That's all assuming it's F17; if it's earlier, it'll be /efi/redhat/grub.efi .
Hmm, so if grub would also install itself into /efi/boot/bootx64.efi then this problem would just go away as that is the default file that the EFI bios will execute. This would enable disk images that just boot without any need to register them in the bios...
Is there any reason why Fedora doesn't create that file?
(it's a pity FAT can't do symlinks, hence it should just be a copcy of grubx64.efi)
You're not wrong, we just haven't solved this right yet. Using /efi/boot/bootx64.efi on non-removable media was an addition to the spec in 2.3.1 , which came out right /before/ we joined the USWG, and it isn't what we'd really like to be there.

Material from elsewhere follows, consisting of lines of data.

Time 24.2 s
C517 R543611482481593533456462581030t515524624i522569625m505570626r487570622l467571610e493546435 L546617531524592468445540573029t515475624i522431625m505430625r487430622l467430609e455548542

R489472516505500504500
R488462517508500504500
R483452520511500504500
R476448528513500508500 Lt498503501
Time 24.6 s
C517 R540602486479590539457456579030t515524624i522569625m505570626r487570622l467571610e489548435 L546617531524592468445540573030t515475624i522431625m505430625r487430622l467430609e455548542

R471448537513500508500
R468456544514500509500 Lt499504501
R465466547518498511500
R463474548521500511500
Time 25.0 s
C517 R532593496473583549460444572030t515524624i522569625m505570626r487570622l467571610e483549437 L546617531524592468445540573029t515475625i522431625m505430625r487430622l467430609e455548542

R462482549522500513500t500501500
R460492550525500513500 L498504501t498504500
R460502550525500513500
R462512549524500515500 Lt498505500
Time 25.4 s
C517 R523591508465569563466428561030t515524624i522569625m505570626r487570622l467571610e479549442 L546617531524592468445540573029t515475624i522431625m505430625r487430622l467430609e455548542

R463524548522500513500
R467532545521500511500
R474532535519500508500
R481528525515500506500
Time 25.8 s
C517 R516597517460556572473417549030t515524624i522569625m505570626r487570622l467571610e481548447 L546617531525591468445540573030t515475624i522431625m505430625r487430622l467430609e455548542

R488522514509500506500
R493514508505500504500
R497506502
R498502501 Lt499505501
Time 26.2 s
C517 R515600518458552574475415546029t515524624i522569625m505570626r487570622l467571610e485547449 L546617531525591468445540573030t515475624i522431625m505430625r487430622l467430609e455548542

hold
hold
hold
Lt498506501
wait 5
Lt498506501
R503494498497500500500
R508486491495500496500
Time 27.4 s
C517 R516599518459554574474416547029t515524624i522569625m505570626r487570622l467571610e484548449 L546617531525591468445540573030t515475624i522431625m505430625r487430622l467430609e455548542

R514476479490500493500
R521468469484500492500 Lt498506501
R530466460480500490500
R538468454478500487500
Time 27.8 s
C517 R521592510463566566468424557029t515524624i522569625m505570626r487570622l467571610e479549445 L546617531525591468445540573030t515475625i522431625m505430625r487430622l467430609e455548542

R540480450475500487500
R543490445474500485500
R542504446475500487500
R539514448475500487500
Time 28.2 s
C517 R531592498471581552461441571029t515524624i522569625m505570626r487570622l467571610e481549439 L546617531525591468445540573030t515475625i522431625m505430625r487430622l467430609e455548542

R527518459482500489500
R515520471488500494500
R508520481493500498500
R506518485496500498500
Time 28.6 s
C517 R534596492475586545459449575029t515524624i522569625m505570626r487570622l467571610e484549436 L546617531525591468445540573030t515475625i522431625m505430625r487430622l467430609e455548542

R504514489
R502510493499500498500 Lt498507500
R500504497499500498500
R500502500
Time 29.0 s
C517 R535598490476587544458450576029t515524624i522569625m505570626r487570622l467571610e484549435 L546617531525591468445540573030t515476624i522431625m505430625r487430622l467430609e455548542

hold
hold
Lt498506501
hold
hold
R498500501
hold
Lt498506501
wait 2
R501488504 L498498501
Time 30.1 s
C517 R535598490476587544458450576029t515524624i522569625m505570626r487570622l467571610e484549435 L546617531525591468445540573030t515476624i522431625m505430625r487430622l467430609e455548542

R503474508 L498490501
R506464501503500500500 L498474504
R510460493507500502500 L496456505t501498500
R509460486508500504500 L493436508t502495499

Among other problems, obviously if you're dual booting then each OS is just going to clobber theirs on top of the other one, so whichever you install first doesn't get to play in a failure scenario.
We haven't simply switched to using grub for that, because we don't really want the normal bootloader there as the "boot file of last resort". The idea is to have that file look for your normal bootloader and re-add Boot#### entries automatically if it gets run, and then have it exec your real bootloader. I have the beginning of some code to do this, and it'll probably go in shim. We're also going to propose a best-practices at USWG for more standardized discovery in this situation, so we can do something more standard across OSes without worrying about clobbering this file as we do now.
We could put grubx64.efi there as a stop-gap, and if we don't have what I've mentioned above ready for F18, we probably will.
On Thu, Jun 28, 2012 at 03:40:17PM +0200, Lennart Poettering wrote:
Hmm, so if grub would also install itself into /efi/boot/bootx64.efi then this problem would just go away as that is the default file that the EFI bios will execute. This would enable disk images that just boot without any need to register them in the bios...
Is there any reason why Fedora doesn't create that file?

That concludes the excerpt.